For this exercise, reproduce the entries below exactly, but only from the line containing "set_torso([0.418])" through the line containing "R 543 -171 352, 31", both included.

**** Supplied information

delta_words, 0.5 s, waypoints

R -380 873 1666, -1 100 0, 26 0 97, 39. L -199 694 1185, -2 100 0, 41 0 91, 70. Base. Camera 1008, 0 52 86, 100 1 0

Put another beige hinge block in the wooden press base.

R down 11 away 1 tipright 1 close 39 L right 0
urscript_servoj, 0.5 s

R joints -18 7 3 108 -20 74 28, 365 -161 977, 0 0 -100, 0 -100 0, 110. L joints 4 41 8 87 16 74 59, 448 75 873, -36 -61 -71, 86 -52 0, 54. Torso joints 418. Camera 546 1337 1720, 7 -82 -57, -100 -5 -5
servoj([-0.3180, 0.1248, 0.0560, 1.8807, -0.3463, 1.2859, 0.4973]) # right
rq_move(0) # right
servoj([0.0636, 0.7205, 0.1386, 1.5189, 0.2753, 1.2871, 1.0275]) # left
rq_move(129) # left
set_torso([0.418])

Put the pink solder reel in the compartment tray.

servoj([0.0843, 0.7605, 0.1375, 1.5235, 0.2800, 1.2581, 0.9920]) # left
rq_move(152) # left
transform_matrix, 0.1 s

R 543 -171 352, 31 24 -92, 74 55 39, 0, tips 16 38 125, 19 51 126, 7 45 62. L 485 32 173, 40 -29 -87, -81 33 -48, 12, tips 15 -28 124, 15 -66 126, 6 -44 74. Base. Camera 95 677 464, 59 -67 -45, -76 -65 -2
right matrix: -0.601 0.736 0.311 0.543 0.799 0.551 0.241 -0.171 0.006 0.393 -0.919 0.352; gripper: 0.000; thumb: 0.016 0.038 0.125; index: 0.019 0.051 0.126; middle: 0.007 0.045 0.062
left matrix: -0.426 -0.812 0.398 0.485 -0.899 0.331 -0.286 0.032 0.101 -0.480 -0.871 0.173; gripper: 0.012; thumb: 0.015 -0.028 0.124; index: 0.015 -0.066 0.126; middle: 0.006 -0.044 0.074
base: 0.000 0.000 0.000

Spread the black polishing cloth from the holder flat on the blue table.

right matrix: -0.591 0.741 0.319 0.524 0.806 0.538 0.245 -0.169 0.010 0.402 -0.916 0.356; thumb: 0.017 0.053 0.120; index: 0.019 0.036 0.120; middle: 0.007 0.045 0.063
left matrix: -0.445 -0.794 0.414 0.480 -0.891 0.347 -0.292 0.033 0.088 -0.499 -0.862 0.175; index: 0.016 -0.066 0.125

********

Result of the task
set_torso([0.418])

Put the pink solder reel in the compartment tray.

servoj([0.0843, 0.7605, 0.1375, 1.5235, 0.2800, 1.2581, 0.9920]) # left
rq_move(152) # left
transform_matrix, 0.1 s

R 543 -171 352, 31 24 -92, 74 55 39, 0, tips 16 38 125, 19 51 126, 7 45 62. L 485 32 173, 40 -29 -87, -81 33 -48, 12, tips 15 -28 124, 15 -66 126, 6 -44 74. Base. Camera 95 677 464, 59 -67 -45, -76 -65 -2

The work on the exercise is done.